For calculating logarithms of gigantic numbers - the standard ANSI C library is probably all that you need.

That computational tool, needs to be supplemented, with two pieces of Mathematical knowledge as illustrated here:

Images courtesy of Wikipedia (Creative Commons Licensed)

The number I mentioned above 6775471000000000 is too large for entry into a school standard calculator. Ten digits or so is the most you can enter.

Rewrite the number as 6775471 times 'a thousand million' and go that way.

Using the product of logs rule (graphic above) and doing the two calculations we see that:

log(6775471) = 15.728819  to 6 decimal places


log(1,000,000,000) = 20.723266 to 6 decimal places

Add the two answers together gives 36.452085 to 6 decimal places

Alternatively for the second piece of the addition you could have used 9log(10) by utilising the second rule - power of logs.

But my number is huge and does not contain a long stream of zeros?

This is all about precision. Do you really need more than say 6 or 8 decimal places?

Avoid creating artificial conditions.
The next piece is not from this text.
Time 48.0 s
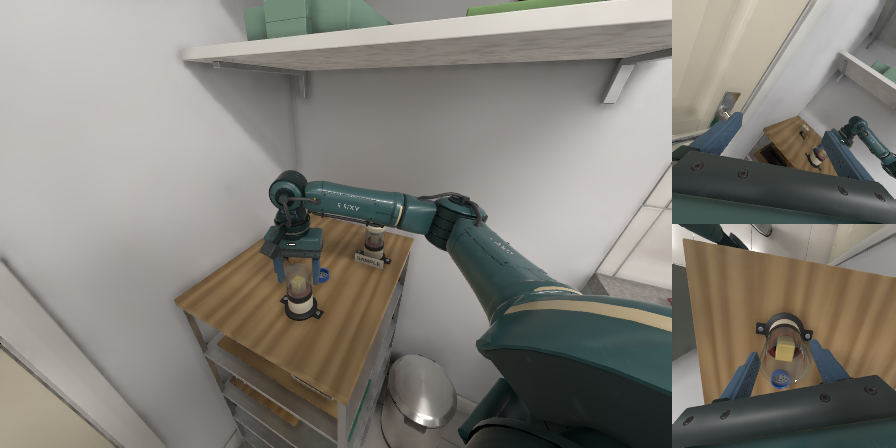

Unless you are working with numerical methods and/or in Engineering, then you will probably answer NO to what I just asked.

So your number is 6775471 followed by another 75 digits (some zero some not)

If you only need 6 digits of precision in your answer, then it matters not what those 75 digits contain, simply pretend they are zero, and either adapt my method shown or...

...use the 2nd log rule from the image above.
( hint: You might want to use 75log(10) as part of your workings. )

Answer Guess: Around 187.nnnnnn sounds about right.

Prime number searching should not be limited to just Mathematicians


However looking up some rules of logarithms by reading this page or looking on Wikipedia is not hard.

So quit moaning that 'such and such a library' does not have a function for logarithms of huge integers, and take five minutes to do a little addition and subtraction.

Often Ansi C coders first go searching for log() of huge integer functions, when they are writing prime number search programs, which is why I mention it.

Notes and Further Reading:

Laws of Logarithms is part of the "Core 2 (C2)" Curriculum for post compulsory education in the UK (A level) .

If you studied Engineering at University, then you will have encountered Laws of Logarithms twice - once as part of 'A Level' Mathematics, and once as part of your Engineering course.

All the Logarithms in this article are 'Natural Log'. Your calculator might show that as 'ln' depending on the brand.

The Laws of Logarithms apply similarly to base 10 logs - but you would obtain different decimal answers, than those tabulated above.

The Index page for that C2 book shows pages 43 and 44 cover 'multiplication law' & 'power law' for Logarithms.